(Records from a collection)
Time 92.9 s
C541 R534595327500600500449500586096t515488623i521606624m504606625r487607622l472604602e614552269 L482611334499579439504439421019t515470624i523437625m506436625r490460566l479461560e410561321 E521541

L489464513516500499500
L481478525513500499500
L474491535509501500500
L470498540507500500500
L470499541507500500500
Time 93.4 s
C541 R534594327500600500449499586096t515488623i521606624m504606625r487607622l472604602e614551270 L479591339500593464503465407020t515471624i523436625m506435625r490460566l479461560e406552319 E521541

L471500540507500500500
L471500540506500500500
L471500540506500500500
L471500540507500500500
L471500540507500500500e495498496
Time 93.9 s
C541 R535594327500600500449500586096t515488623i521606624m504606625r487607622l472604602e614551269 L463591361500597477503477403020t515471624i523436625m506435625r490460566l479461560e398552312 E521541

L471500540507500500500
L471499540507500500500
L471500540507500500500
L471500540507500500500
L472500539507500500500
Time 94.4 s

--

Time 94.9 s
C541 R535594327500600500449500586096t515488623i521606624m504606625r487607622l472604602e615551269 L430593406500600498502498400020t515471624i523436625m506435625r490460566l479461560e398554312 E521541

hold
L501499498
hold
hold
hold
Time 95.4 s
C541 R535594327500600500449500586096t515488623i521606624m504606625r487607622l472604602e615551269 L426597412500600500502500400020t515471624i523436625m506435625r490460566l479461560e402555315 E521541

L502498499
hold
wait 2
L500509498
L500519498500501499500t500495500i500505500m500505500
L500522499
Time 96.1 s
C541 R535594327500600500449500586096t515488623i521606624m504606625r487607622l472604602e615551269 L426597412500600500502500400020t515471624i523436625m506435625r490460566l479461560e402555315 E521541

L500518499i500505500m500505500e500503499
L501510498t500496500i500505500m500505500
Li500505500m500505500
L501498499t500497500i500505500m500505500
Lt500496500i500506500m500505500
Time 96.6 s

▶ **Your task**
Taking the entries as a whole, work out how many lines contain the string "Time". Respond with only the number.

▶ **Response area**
8